The Guiding Principles are critical to understanding the problem of internal displacement not only because they provide the most widely accepted definition of internal displacement, one recognized today by a range of international and regional organizations, by states, and in law at the regional level, but also because they restate the existing rights of internally displaced persons under other bodies of law. The introduction of the Guiding Principles, therefore, reflects a significant and positive shift on the part of the international community. But the Guiding Principles have done more than this as well. They have built on these earlier normative understandings to create new shared understandings around how the international community needs to respond to the IDP “problem”; shared understandings which today provide a normative underpinning for an international IDP protection regime. However, while international recognition of the need for IDPs to receive protection and assistance clearly exists, this recognition has—as yet—failed to translate into clear and consistent policy responses at the international, regional, and domestic levels.
This chapter, consequently, argues that the IDP protection regime remains challenged along two dimensions. The first is how the individual norms which make up this regime are actually interpreted by states and other actors. Rather than assuming that institutionalization at the international level has created clear and consistent understandings of these norms, I argue that the implementation process within organizations (as they tailor their activities to IDPs) and within states (as they create their own domestic legislation and policies to protect and assist their own IDP populations) has led to a process whereby these core international norms have been contested and reinterpreted.
The second dimension reinforces these issues and reflects the growth of complexity at the international level. As noted in the introduction, when the modern refugee regime was created, it was anchored in both the 1951 Refugee Convention and in the role of UNHCR. The growth of global governance over the ensuing decades, however, has meant that international regimes no longer exist in isolation. Instead, there is a new focus on regime complexes, which may be nested, overlapping, and not hierarchically ordered. Thus, while an IDP protection regime exists, it is nested within a larger humanitarian protection regime complex which thereby creates a range of overlaps between the IDP regime and other regimes with different subjects including refugees and civilians.
Creating new norms
The IDP protection regime is composed of a bundle of different norms. Within International Relations constructivist scholarship, norms are understood to be shared understandings of appropriate behavior for actors with a given identity which isolates a single strand of behavior.1 The most widely accepted model of norm emergence is Finnemore and Sikkink’s norm life cycle model,2 which makes a number of predictions around the role of norm entrepreneurs and domestic and international environments in shaping the process through which new norms emerge and whether they end up being widely adopted by states and other international actors.

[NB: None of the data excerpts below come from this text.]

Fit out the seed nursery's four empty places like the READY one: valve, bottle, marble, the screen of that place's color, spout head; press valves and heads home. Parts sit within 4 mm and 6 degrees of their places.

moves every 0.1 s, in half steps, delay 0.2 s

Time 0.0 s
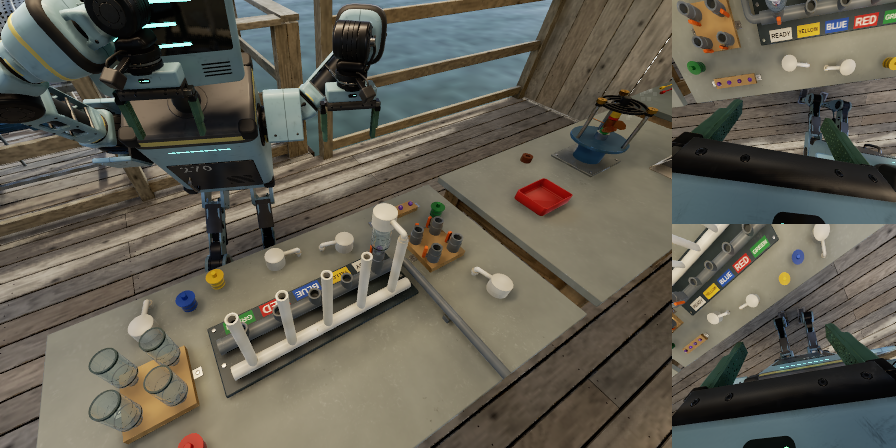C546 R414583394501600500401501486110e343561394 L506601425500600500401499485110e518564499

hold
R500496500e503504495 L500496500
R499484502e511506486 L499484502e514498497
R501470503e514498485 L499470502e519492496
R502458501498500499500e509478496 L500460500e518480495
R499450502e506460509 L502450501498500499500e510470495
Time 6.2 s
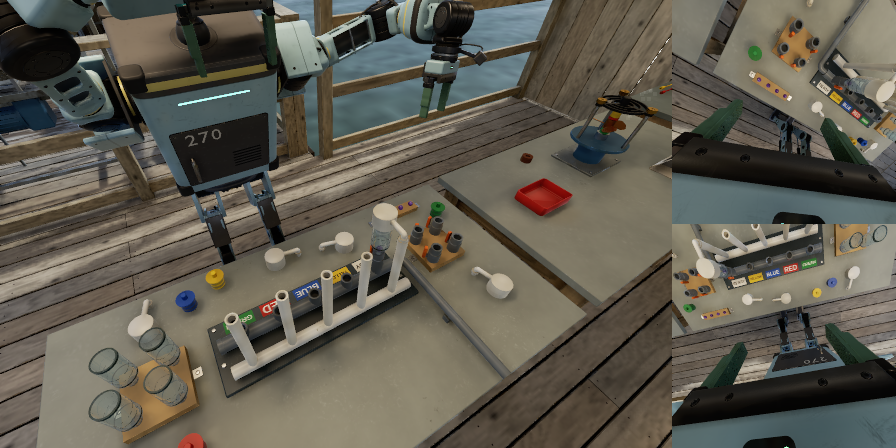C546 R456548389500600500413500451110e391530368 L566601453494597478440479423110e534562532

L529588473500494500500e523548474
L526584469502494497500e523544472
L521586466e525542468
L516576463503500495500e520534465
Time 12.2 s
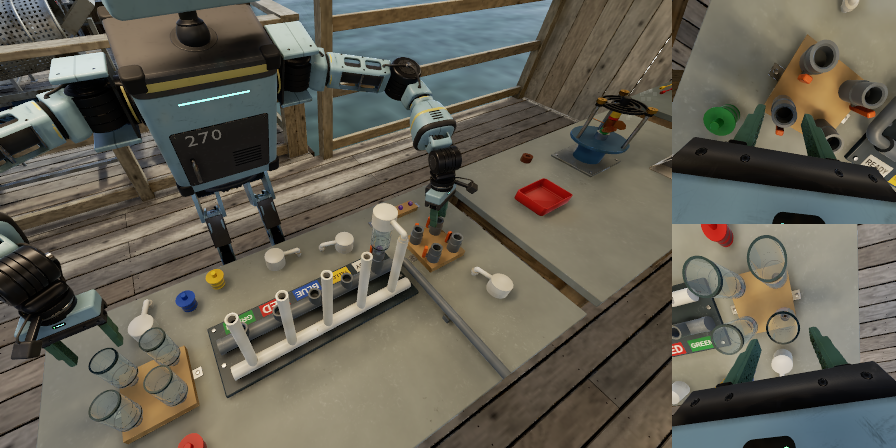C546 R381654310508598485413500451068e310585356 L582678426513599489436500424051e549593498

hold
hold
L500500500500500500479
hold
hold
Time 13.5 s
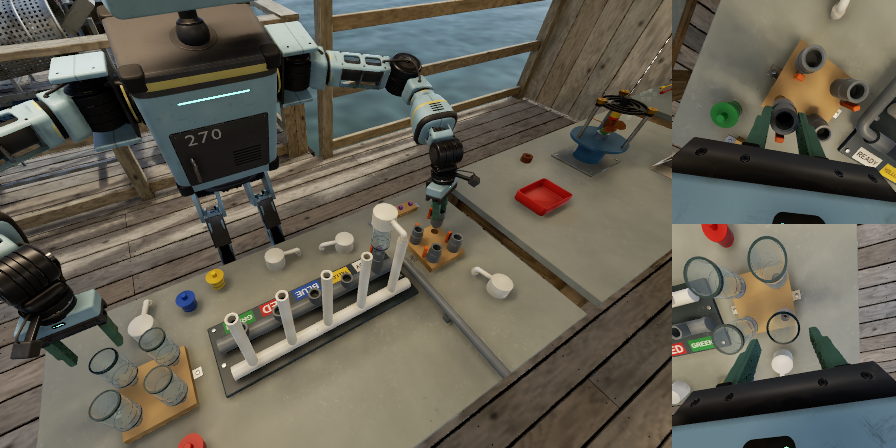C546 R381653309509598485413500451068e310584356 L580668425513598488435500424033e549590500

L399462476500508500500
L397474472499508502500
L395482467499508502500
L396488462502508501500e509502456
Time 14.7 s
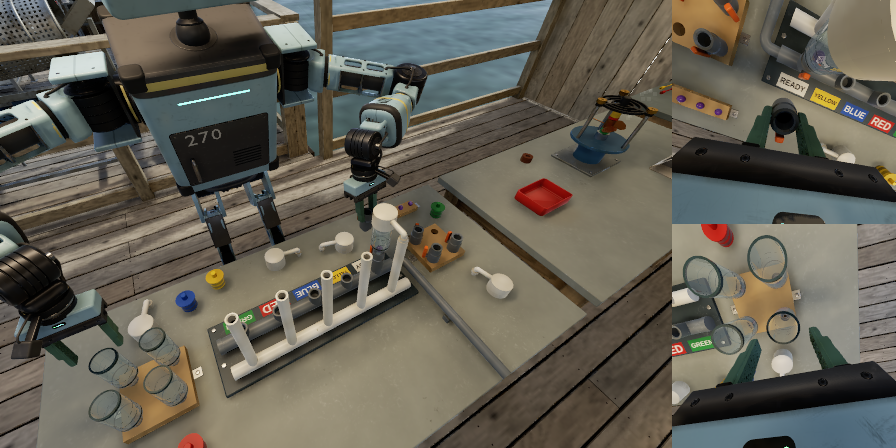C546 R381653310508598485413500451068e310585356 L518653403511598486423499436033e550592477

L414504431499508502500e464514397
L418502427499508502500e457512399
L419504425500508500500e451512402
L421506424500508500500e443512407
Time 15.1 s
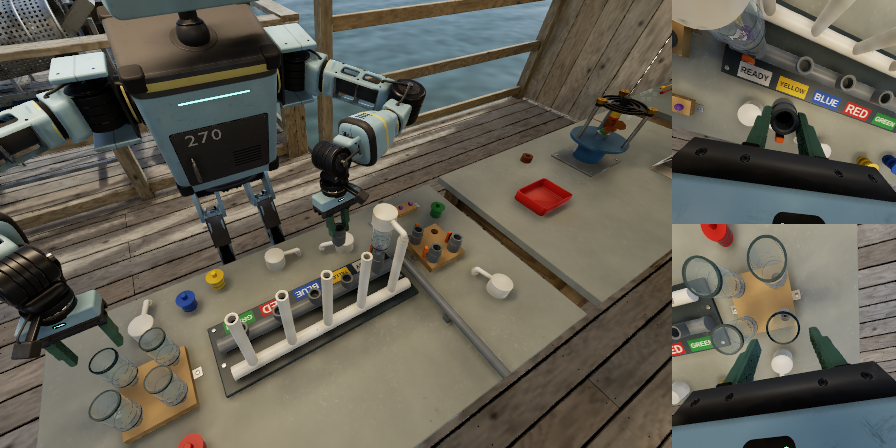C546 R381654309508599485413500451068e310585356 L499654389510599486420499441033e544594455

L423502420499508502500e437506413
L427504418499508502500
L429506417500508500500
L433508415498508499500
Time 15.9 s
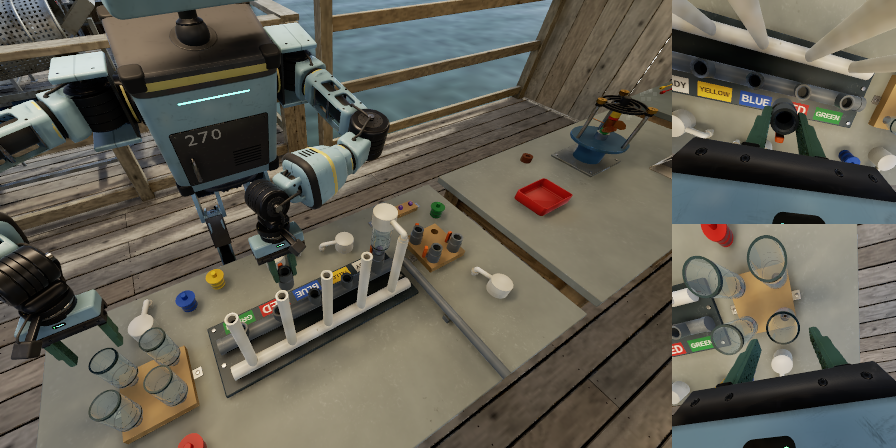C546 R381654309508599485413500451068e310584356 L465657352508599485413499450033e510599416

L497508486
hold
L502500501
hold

At the initial stage of norm emergence, they argue that these norm entrepreneurs can be critical in placing an issue on the international agenda. Such actors can “call attention to issues or even ‘create’ issues by using language that names, interprets and dramatizes them.”3 Critical to their efforts is the use of framing—“the conscious strategic efforts by groups of people to fashion shared understandings of the world and of themselves that legitimate and motivate collective action.”4
Following the emergence of a new norm, early adopting states become “norm leaders” and socialize other states to follow them through a variety of mechanisms including legitimation effects, self-esteem effects, and pressure for conformity.5 Once a critical mass of states adopts a new norm, it passes a threshold or tipping point.6 Following this, norms are so widely accepted that they “are internalized by actors and achieve a ‘taken-for-granted’ quality that make conformance with the norm almost automatic.”7 This is an important step. Internalized norms are viewed as “‘binding,’ as having qualities of ‘oughtness.’”8 Frost similarly refers norm settling; a norm is settled “where it is generally recognized that any argument denying the norm (or which appears to override the norm) requires special justification.” Violating a settled norm should, therefore, trigger either a process of justification or will be undertaken clandestinely.9
There are, however, two issues with the Finnemore and Sikkink account of norm emergence, reflecting the roles played by norm entrepreneurs in this process and how norms are institutionalized. Finnemore and Sikkink implicitly suggest norm entrepreneurs work through an outside-in process, with the goals of norm entrepreneurs primarily to be to influence states at the early stages. But this assumes that these actors are working at the international level or, if at the domestic level, to be operating outside government. Much academic work has focused on the myriad number of individuals, international, and non-governmental organizations, transnational advocacy networks, and even states operating as norm entrepreneurs at both the international and domestic levels.10
Rather than arguing that a discrete set of actors exist who are “norm entrepreneurs,” in other work, I have suggested it is more useful to examine a category of norm entrepreneurship by drawing on the idea of policy entrepreneurship. Rather than being specific actors, policy entrepreneurs are anyone who “distinguish themselves through their desire to significantly change current ways of doing things in their area of interest.”11 Thus, norm entrepreneurship occurs where such activities are “a category of action through which actors are willing to devote considerable resources (material, and/or ideational) in order to introduce, change, or replace international norms in their areas of interest.”12 In order to engage in norm entrepreneurship, actors need to have their own sources of authority and legitimacy to exercise power across borders13 or they need to have direct connections with domestic institutions or other ways to mobilize domestic support. This means that the early stage of norm entrepreneurship is tied to the domestic level within key states, and for actors to succeed at this level, they need to be empowered by a domestic agent whether individual, group, or government.14
This can be done through different mechanisms. Transnational advocacy networks make links between civil society actors in individual states, governments, and international organizations.15 Local groups can work by themselves to “build congruence between transnational norms (including norms previously institutionalized in a region) and local belief and practices,” a process Acharya refers to as norm localization.16 Others can possess their own domestic sources of political legitimacy. This can include political elites, including those serving within key political institutions and with decision-making authority and those who have substantial influence over decision-making.17 Therefore, through these mechanisms, a wide range of actors can be involved in the process of norm entrepreneurship.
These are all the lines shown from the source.